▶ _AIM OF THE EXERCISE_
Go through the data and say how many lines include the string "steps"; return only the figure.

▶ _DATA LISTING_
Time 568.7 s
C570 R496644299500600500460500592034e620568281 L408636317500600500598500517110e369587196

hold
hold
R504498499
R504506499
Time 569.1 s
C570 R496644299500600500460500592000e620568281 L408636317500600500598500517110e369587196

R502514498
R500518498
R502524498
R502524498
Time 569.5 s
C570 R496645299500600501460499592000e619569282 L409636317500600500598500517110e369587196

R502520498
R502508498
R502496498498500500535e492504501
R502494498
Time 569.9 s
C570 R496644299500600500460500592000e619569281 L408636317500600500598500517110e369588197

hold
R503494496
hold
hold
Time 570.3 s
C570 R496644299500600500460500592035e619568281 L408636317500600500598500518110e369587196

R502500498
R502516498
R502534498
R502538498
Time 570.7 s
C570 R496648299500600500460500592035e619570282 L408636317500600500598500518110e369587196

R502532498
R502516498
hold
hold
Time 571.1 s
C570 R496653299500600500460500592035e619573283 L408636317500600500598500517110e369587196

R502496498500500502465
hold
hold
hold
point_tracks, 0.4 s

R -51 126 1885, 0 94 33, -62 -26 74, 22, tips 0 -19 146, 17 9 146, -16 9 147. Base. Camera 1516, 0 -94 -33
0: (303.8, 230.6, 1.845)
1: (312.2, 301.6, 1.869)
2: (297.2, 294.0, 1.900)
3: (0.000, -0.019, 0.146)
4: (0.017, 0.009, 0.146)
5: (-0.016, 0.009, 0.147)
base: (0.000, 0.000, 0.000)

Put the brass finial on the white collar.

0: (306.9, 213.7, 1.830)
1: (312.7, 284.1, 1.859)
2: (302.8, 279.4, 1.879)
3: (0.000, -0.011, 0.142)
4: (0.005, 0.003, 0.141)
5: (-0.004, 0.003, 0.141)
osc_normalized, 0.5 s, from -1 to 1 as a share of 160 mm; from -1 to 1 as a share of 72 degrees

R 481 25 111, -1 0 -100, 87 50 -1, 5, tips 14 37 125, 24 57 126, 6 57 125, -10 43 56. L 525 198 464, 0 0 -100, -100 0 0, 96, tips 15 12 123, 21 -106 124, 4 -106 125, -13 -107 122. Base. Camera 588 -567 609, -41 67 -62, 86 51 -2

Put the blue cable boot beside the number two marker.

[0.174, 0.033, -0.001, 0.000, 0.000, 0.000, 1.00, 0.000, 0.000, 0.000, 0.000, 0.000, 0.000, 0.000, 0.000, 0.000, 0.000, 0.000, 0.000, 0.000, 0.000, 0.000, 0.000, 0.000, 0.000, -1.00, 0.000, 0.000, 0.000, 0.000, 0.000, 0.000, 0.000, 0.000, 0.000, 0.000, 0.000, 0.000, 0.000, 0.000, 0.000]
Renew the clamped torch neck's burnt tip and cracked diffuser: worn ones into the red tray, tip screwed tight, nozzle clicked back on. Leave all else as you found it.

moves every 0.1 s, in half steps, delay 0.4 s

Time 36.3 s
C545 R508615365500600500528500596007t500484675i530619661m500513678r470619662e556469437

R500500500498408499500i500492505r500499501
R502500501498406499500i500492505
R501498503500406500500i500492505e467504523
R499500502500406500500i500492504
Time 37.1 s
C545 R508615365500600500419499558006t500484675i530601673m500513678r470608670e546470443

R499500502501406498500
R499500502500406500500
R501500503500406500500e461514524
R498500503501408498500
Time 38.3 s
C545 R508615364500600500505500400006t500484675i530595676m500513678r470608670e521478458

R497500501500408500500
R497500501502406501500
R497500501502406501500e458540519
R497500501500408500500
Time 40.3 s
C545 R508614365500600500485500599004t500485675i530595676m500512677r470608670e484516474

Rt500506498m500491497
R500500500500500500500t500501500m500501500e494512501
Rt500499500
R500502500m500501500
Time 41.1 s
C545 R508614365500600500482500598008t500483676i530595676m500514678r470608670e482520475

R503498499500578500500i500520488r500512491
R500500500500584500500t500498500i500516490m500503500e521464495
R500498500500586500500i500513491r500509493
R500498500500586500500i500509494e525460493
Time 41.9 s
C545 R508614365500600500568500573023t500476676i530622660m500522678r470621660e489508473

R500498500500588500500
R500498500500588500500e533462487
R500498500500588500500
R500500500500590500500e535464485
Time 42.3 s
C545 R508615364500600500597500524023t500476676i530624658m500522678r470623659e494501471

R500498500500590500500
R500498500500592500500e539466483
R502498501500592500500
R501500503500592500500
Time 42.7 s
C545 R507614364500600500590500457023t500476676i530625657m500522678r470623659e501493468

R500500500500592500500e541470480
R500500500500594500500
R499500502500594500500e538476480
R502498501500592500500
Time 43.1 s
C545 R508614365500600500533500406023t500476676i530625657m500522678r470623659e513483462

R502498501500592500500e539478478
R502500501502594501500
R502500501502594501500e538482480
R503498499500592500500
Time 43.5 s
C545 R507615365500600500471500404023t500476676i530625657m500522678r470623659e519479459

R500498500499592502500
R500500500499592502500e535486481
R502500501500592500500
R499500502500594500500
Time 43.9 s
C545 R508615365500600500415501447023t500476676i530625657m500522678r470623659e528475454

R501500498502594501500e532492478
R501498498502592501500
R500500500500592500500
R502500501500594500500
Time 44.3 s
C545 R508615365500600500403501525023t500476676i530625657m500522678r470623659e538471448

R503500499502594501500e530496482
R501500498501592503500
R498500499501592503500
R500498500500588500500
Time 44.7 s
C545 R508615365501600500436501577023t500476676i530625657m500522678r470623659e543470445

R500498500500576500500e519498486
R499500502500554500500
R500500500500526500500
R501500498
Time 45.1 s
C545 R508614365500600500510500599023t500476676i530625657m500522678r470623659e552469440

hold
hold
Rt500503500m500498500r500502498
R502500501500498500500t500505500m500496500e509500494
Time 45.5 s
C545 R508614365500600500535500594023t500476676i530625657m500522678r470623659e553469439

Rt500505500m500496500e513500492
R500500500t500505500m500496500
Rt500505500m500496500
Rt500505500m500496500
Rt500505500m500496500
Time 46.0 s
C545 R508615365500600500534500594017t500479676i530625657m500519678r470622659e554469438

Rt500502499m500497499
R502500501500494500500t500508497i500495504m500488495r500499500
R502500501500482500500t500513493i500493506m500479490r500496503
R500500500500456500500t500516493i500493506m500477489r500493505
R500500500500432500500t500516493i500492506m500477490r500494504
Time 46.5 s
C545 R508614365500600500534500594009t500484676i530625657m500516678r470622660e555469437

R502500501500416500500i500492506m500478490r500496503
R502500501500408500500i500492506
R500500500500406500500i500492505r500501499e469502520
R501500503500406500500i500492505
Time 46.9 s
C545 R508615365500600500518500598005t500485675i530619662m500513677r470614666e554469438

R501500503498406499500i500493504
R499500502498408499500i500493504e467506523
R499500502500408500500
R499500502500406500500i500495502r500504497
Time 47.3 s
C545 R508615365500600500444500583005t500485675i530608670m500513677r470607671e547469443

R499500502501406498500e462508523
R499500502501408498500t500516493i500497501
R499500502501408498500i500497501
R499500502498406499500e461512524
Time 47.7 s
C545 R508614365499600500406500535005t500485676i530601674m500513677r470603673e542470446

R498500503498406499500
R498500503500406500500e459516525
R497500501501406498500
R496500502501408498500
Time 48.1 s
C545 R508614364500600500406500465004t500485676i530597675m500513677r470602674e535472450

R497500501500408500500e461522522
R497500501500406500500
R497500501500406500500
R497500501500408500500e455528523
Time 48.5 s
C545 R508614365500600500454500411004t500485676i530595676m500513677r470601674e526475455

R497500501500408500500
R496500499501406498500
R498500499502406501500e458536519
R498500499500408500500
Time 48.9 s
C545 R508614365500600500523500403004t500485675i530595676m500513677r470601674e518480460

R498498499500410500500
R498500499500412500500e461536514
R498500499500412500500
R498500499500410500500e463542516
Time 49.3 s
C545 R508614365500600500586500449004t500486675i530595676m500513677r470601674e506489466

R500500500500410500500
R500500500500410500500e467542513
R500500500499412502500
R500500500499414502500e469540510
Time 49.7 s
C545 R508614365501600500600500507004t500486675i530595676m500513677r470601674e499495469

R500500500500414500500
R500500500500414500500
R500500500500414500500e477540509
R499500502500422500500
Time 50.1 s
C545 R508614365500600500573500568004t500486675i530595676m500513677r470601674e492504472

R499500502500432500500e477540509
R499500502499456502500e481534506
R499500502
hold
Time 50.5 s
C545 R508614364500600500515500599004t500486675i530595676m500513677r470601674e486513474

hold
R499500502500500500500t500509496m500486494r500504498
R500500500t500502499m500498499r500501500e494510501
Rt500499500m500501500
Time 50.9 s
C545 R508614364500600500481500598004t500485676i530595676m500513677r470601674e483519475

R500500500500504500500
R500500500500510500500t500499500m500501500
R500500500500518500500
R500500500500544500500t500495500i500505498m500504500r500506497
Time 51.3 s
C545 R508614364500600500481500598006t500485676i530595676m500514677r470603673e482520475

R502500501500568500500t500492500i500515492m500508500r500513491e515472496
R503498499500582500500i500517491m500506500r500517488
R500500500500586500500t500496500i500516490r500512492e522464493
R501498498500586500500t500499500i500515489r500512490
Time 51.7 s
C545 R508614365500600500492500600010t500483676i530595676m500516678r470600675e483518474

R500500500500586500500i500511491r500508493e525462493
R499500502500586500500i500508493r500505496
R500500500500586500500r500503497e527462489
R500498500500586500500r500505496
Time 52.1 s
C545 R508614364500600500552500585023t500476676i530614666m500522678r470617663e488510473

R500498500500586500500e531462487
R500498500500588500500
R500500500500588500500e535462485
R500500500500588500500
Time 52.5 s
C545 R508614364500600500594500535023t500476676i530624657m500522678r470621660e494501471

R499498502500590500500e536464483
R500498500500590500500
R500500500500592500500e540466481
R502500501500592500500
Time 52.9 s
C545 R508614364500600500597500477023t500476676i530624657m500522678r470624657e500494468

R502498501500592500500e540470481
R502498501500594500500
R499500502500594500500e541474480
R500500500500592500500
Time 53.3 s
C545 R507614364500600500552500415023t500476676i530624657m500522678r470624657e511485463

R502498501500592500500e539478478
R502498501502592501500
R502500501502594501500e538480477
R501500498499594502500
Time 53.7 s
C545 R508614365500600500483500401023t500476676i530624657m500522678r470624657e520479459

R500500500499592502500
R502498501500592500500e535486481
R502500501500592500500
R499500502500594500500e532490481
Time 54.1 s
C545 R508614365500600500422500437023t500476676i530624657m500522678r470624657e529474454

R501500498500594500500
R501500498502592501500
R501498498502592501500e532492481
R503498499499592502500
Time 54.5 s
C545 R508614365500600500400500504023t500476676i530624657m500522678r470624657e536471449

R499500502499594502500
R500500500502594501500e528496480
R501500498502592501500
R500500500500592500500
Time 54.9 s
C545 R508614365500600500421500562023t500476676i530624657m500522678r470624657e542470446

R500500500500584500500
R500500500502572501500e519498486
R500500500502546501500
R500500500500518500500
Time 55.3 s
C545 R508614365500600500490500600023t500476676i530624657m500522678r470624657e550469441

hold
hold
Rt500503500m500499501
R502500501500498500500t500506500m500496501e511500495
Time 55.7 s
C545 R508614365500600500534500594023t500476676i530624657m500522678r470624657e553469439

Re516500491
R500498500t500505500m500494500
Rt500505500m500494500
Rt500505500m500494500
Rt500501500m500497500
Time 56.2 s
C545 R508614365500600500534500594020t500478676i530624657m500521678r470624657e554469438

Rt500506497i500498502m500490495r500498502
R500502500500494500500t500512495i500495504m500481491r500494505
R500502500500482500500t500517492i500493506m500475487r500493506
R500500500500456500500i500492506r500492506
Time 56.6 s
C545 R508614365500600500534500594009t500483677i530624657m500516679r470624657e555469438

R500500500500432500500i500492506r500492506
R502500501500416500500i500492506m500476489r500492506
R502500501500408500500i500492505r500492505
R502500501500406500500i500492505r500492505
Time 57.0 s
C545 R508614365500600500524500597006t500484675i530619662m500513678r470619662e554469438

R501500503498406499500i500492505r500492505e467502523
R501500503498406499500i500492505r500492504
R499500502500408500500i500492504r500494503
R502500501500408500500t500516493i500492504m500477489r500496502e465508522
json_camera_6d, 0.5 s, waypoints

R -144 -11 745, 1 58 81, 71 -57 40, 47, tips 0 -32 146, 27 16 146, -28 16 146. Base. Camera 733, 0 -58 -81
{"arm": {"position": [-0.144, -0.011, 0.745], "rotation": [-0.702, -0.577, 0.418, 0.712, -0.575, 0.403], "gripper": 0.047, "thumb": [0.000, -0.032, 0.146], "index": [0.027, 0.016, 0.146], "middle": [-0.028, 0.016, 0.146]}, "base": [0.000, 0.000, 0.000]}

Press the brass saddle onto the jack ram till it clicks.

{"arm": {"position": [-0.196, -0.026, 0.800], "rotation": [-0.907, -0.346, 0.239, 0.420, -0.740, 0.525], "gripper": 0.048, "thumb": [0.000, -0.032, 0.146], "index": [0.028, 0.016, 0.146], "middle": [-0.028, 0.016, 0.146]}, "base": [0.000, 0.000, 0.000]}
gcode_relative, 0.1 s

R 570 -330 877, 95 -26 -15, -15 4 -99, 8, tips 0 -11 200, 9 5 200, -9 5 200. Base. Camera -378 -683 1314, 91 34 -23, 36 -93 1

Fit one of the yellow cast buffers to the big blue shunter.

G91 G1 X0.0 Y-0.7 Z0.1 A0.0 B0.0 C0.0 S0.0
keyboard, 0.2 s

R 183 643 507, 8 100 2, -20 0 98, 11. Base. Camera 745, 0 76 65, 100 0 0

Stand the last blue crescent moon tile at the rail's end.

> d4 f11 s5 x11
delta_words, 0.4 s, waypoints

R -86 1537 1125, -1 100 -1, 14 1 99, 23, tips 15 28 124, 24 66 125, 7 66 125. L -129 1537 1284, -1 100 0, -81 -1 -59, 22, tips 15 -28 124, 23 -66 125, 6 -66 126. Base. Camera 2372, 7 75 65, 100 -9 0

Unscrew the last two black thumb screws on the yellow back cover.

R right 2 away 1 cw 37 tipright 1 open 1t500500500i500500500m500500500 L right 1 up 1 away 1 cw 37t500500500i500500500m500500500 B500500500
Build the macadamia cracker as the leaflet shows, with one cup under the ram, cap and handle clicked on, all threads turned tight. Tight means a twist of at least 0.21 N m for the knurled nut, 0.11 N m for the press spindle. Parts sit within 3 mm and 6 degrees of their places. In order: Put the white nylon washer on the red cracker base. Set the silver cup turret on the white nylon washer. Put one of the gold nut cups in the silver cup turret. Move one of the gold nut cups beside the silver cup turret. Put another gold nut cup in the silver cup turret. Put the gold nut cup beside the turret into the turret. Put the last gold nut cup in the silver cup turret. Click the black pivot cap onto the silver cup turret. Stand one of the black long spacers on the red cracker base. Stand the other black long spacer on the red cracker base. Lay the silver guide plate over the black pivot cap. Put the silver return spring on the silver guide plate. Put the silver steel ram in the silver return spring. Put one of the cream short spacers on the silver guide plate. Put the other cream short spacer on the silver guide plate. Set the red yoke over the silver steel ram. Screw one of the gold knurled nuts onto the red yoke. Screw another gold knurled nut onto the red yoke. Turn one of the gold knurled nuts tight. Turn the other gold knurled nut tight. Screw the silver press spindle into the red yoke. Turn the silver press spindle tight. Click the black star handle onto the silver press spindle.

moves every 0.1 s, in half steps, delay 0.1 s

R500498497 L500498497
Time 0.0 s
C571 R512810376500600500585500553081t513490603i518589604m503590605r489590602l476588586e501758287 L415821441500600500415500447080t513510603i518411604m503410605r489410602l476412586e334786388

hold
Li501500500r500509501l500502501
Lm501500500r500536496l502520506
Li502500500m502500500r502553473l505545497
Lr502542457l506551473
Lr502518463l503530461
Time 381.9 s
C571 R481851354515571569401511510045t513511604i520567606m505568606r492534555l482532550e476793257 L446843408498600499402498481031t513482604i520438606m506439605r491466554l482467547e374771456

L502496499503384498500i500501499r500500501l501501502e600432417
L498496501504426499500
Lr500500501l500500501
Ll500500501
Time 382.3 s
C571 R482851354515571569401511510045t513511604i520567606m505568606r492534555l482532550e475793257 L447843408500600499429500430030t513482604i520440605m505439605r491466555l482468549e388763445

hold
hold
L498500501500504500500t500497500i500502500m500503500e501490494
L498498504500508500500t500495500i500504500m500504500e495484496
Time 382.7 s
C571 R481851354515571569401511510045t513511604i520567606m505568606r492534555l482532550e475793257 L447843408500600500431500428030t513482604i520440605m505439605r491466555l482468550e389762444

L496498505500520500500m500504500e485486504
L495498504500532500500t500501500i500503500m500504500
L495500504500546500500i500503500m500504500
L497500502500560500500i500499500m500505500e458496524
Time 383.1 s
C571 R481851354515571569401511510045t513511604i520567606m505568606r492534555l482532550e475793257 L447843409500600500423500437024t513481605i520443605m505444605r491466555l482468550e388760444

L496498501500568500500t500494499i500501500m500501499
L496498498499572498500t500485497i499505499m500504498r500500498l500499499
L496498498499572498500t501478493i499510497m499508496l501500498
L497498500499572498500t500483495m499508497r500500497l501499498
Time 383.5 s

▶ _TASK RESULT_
2